“The Hunger Games” by Suzanne Collins
Genre: Young Adult Fiction, Science Fiction, Dystopia
Summary from Goodreads:
In the ruins of a place once known as North America lies the nation of Panem, the shining Capitol surrounded by twelve outlying districts. The Capitol is harsh and keeps the districts in line by forcing them all to send one boy and one girl between the ages of twelve and eighteen to participate in the annual Hunger Games, a fight to the death on live TV.
Sixteen-year-old Katniss Everdeen regards it as a death sentence when she steps forward to take her sister’s place in the Games. But Katniss has been close to dead before–and survival, for her, is second nature. Without really meaning to, she becomes a contender. But if she is to win, she will have to start making choices that weigh survival against humanity and life against love.
I read The Hunger Games for the first time over a year ago. I absolutely loved the first book ( and enjoyed the series) because it was so different than what I was reading. Actually it was pretty different from anything I had read up until that point. I was really excited to re-read the series. I’ve read so much YA lit in the last year including really good dystopian lit and the not so good dystopian lit. I was very interested to see how the book stands up now that I have a better “background”.
The world building is solid which is essential in any good Science Fiction/Dystopian book. There’s never “information vomit”, a massive unloading of information that makes the reader’s head explode. Instead, it’s done gradually throughout the book to paint the picture of how bleak Panem really is. There are short anecdotes sprinkled within the story that fill in the blanks of Katniss’ life. You can start seeing how everything fits together. [The anecdotes are great but I’m a bit worried about how that will translate onto the screen.]
The some of characters in this book are really tricky. For the most part you don’t really get to know anyone which is really unfortunate. Sure, Gale, Prim, the other tributes are developed as well as they can be considering the amount of ‘screen time’ they get but they really aren’t brought to life. Since I’ve already read the books before I had a difficult time keeping everything straight and trying to focus on what I know during this book.
You can’t overlook the ‘romance’ of the story. I do have to say that it is done incredibly well. Peeta and Katniss’ actions all appear and feel normal and natural (Yes, the reader knows how awkward Katniss feels with it all but that too is part of natural teen interaction.) Whatever, I’ll admit it…there were so many times I was grinning while reading about how Peeta and Katniss interact. It’s just too cute. Squeee Ahem. Moving on….

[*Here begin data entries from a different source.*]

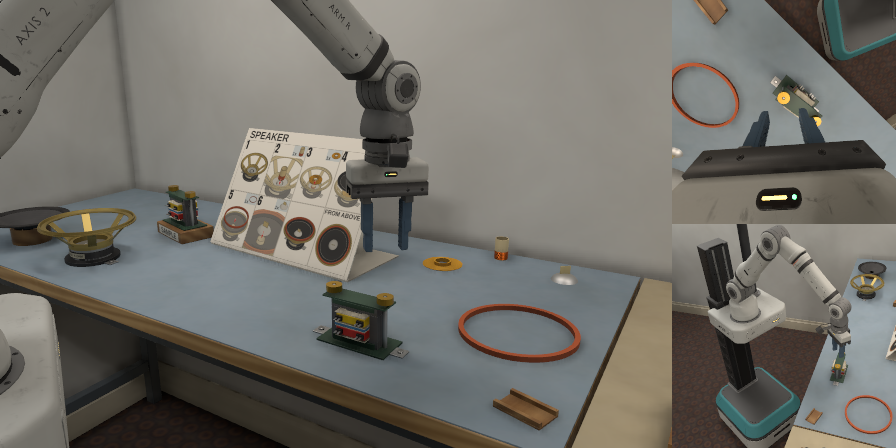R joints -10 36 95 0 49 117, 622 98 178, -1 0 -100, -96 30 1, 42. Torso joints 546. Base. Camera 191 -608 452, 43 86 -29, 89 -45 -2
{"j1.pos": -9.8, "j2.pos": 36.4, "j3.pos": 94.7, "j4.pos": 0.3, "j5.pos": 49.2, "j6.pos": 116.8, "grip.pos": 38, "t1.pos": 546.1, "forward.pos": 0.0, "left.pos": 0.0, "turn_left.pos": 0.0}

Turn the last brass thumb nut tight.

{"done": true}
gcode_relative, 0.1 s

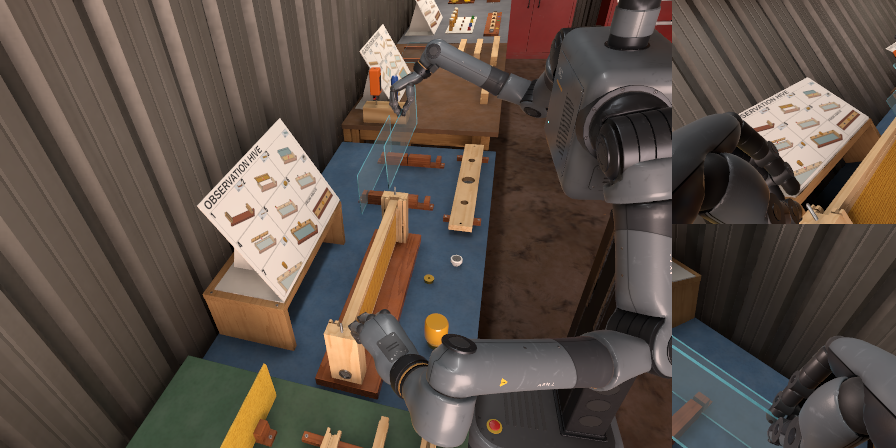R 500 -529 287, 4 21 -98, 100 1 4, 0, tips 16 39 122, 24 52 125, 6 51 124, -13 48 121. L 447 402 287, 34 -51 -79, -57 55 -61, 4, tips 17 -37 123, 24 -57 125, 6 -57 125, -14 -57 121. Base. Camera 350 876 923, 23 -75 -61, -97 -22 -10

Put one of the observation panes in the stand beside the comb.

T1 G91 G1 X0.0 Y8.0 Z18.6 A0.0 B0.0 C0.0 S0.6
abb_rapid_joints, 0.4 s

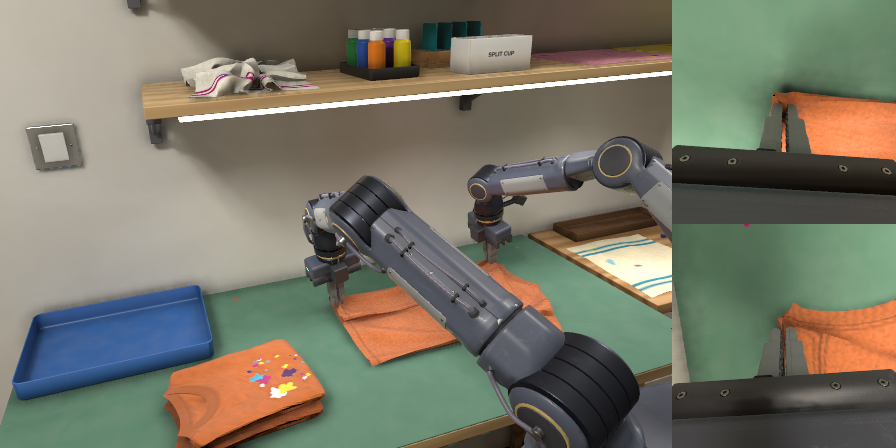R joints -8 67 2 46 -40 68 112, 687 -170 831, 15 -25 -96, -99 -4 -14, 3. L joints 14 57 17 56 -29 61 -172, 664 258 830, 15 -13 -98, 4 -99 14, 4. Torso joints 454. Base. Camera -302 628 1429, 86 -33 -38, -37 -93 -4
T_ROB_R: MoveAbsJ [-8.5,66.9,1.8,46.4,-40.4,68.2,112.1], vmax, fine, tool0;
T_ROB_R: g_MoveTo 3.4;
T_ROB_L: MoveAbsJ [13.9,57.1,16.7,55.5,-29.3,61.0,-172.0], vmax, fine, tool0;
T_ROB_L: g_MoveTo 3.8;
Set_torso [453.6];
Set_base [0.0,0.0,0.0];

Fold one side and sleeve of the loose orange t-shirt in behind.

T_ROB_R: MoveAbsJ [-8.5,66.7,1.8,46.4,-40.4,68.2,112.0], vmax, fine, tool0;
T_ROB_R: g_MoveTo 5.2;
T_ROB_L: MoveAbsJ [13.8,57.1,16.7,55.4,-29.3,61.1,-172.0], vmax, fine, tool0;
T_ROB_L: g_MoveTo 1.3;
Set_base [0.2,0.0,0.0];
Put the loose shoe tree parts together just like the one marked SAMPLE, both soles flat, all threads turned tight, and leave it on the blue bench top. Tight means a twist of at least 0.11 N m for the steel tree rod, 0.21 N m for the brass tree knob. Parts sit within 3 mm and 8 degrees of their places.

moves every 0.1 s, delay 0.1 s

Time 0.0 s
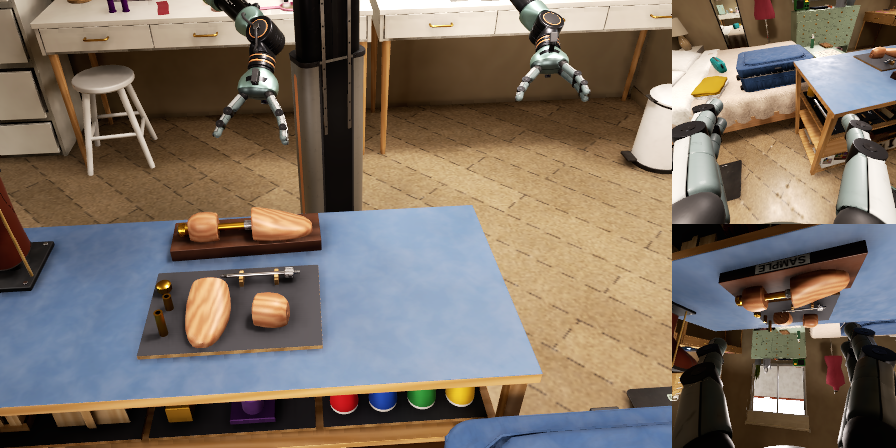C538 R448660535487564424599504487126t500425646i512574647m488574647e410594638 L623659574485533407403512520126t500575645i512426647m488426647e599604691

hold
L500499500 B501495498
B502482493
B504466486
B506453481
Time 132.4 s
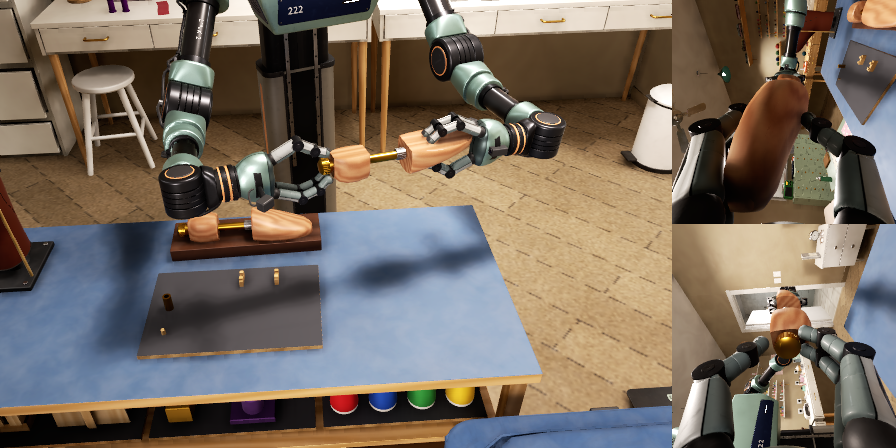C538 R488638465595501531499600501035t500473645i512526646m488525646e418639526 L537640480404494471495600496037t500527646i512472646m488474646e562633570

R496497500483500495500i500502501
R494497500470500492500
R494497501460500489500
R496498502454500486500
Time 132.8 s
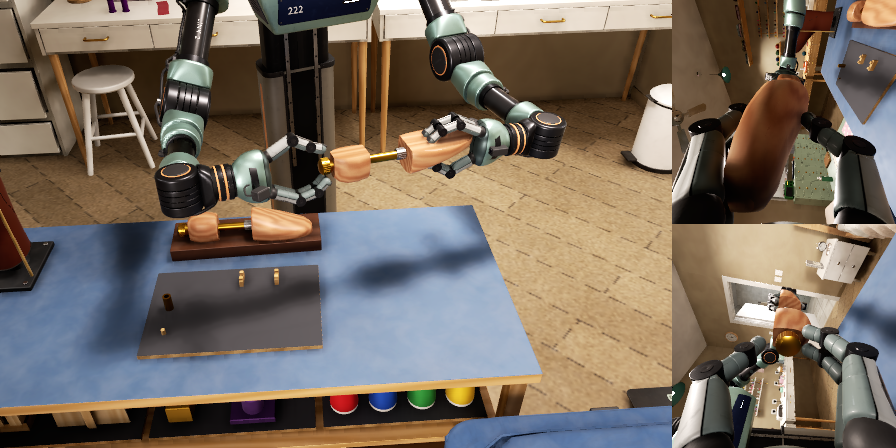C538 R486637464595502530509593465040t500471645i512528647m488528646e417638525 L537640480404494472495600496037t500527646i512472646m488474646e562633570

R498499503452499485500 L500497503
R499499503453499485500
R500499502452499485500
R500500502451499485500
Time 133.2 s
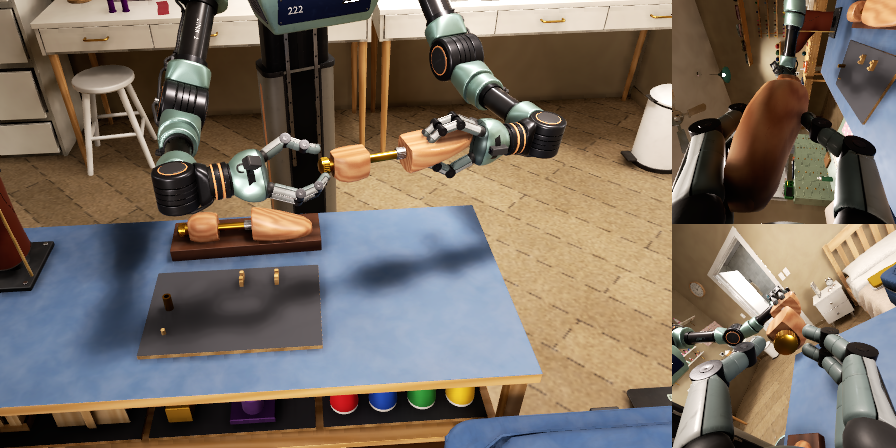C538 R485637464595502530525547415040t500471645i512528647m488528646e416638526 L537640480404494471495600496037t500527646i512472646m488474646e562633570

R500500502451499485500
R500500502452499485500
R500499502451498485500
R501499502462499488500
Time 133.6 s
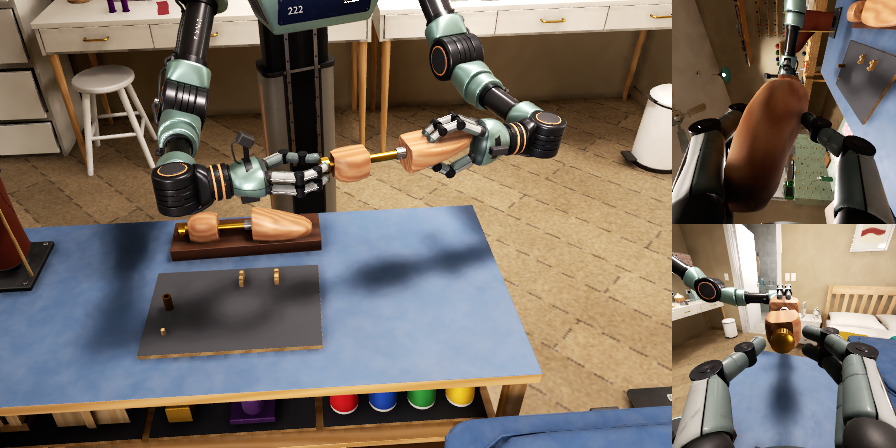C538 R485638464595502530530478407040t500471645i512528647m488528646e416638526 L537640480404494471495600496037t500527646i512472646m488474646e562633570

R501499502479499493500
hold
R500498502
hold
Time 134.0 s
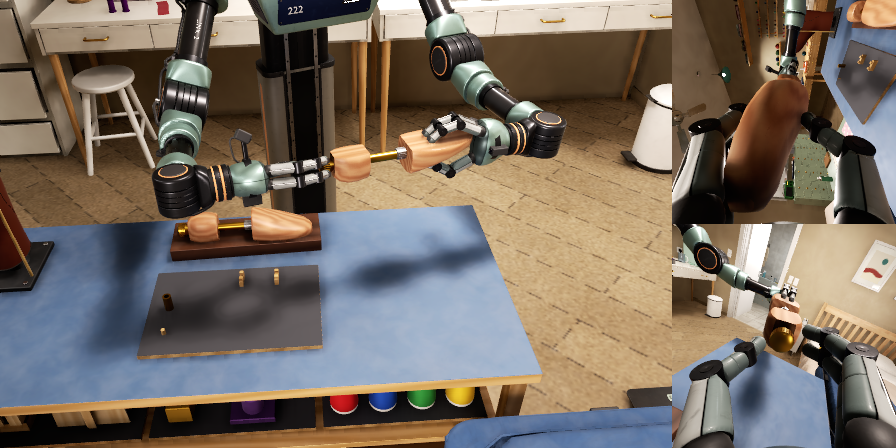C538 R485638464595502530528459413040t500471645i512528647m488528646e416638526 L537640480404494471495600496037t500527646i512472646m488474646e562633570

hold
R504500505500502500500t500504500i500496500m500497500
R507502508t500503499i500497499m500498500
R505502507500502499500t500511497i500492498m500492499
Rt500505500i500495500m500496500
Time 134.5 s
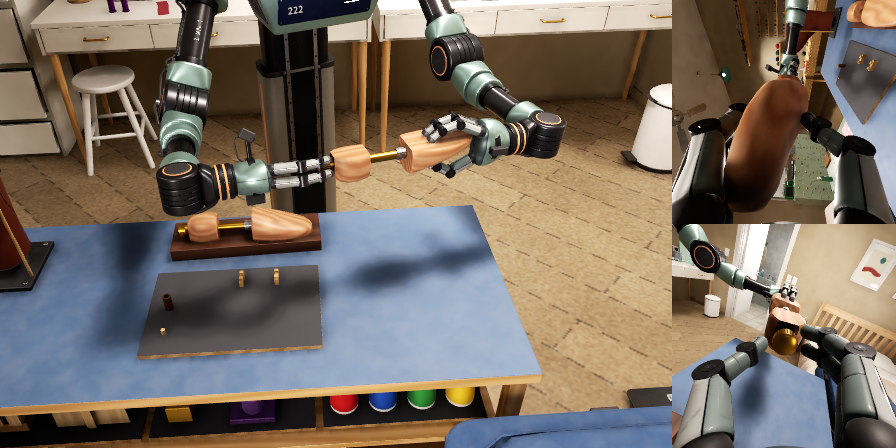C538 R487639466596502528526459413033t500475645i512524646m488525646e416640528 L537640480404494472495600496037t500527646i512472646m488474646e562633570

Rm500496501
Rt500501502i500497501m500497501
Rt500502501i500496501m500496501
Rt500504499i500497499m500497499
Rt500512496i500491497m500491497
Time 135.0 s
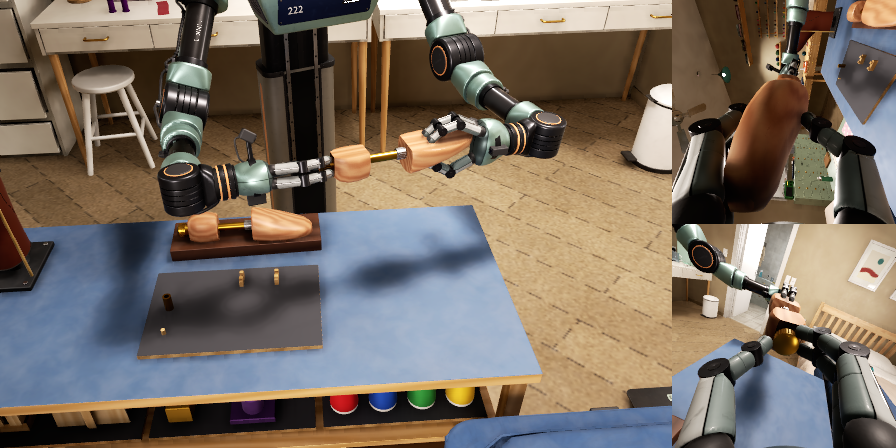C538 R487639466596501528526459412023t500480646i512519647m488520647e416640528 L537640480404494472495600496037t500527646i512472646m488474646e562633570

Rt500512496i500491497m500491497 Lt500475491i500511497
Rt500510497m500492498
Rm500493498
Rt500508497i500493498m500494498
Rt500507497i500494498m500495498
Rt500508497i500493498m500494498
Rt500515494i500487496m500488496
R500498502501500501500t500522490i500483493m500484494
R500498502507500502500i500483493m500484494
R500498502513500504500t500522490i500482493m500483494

I have to give major kudos to Collins about Peeta. I technically shouldn’t like him. He doesn’t do much . He’s too perfect. The reader really doesn’t get to know him. All we see of him is him being nice. That’s really not enough to make me like him but somehow I’m smitten with him. WHY?!
I was a bit blown away by the fact that the book is still able to have the same emotional impact as reading it for the first time. I knew what was going to happen. I knew who dies and who lives. I might not remember some of the finer details but I knew the big things. Despite all that I was still as emotionally moved as I was the first time. Katniss volunteering as tribute? I teared up. The end when Peeta realizes that Katniss was just playing it up for the cameras? I really did feel like I had the wind knocked out of me when his heart broke. Brilliantly done Miss Collins.
The bottom line? Very well done. I can’t recommend this book enough.